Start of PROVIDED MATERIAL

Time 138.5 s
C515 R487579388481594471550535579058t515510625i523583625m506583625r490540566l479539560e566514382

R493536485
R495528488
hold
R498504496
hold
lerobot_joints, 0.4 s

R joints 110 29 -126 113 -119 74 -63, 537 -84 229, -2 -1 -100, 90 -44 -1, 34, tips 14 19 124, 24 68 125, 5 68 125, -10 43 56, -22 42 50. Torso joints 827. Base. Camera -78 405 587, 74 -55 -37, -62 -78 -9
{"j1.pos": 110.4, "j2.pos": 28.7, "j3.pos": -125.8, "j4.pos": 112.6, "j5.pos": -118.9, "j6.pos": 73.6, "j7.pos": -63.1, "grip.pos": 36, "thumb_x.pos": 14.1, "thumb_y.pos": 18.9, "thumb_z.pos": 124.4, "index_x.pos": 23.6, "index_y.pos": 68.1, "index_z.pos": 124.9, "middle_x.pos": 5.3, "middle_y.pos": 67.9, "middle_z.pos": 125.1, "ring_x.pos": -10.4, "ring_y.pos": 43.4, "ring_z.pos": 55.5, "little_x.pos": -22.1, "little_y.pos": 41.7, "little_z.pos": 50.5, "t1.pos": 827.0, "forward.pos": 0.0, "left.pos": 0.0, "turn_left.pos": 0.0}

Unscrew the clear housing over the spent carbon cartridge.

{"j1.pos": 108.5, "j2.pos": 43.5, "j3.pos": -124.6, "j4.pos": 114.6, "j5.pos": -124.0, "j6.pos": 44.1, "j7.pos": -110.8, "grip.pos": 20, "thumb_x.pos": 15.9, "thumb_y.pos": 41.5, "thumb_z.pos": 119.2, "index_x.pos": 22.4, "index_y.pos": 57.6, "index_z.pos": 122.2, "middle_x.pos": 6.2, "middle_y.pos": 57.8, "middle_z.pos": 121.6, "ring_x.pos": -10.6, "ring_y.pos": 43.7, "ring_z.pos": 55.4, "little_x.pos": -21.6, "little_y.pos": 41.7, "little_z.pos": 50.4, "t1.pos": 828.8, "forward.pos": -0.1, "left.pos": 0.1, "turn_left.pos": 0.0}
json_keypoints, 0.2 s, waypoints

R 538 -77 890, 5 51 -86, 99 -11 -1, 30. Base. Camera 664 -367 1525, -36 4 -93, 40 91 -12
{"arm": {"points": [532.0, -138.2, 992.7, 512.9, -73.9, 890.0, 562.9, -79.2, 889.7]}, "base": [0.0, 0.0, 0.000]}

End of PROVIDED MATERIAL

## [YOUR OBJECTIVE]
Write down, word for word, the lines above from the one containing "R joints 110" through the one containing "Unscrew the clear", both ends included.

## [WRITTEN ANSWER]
R joints 110 29 -126 113 -119 74 -63, 537 -84 229, -2 -1 -100, 90 -44 -1, 34, tips 14 19 124, 24 68 125, 5 68 125, -10 43 56, -22 42 50. Torso joints 827. Base. Camera -78 405 587, 74 -55 -37, -62 -78 -9
{"j1.pos": 110.4, "j2.pos": 28.7, "j3.pos": -125.8, "j4.pos": 112.6, "j5.pos": -118.9, "j6.pos": 73.6, "j7.pos": -63.1, "grip.pos": 36, "thumb_x.pos": 14.1, "thumb_y.pos": 18.9, "thumb_z.pos": 124.4, "index_x.pos": 23.6, "index_y.pos": 68.1, "index_z.pos": 124.9, "middle_x.pos": 5.3, "middle_y.pos": 67.9, "middle_z.pos": 125.1, "ring_x.pos": -10.4, "ring_y.pos": 43.4, "ring_z.pos": 55.5, "little_x.pos": -22.1, "little_y.pos": 41.7, "little_z.pos": 50.5, "t1.pos": 827.0, "forward.pos": 0.0, "left.pos": 0.0, "turn_left.pos": 0.0}

Unscrew the clear housing over the spent carbon cartridge.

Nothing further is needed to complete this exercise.